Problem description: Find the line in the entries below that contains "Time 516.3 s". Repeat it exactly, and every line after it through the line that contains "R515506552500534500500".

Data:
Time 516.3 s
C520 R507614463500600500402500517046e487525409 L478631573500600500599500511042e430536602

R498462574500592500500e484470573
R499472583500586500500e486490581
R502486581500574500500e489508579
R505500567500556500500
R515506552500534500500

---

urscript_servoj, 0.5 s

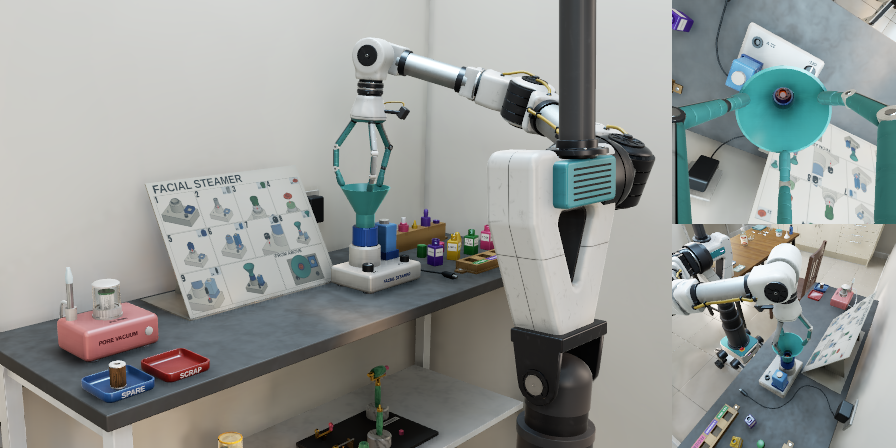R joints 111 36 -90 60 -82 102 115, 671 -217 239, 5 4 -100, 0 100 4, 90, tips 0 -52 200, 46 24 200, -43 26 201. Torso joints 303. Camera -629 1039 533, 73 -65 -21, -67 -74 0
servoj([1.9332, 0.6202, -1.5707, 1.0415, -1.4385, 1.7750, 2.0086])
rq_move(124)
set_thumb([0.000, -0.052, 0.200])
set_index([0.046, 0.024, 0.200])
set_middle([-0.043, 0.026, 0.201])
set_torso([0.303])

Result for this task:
Time 516.3 s
C520 R507614463500600500402500517046e487525409 L478631573500600500599500511042e430536602

R498462574500592500500e484470573
R499472583500586500500e486490581
R502486581500574500500e489508579
R505500567500556500500
R515506552500534500500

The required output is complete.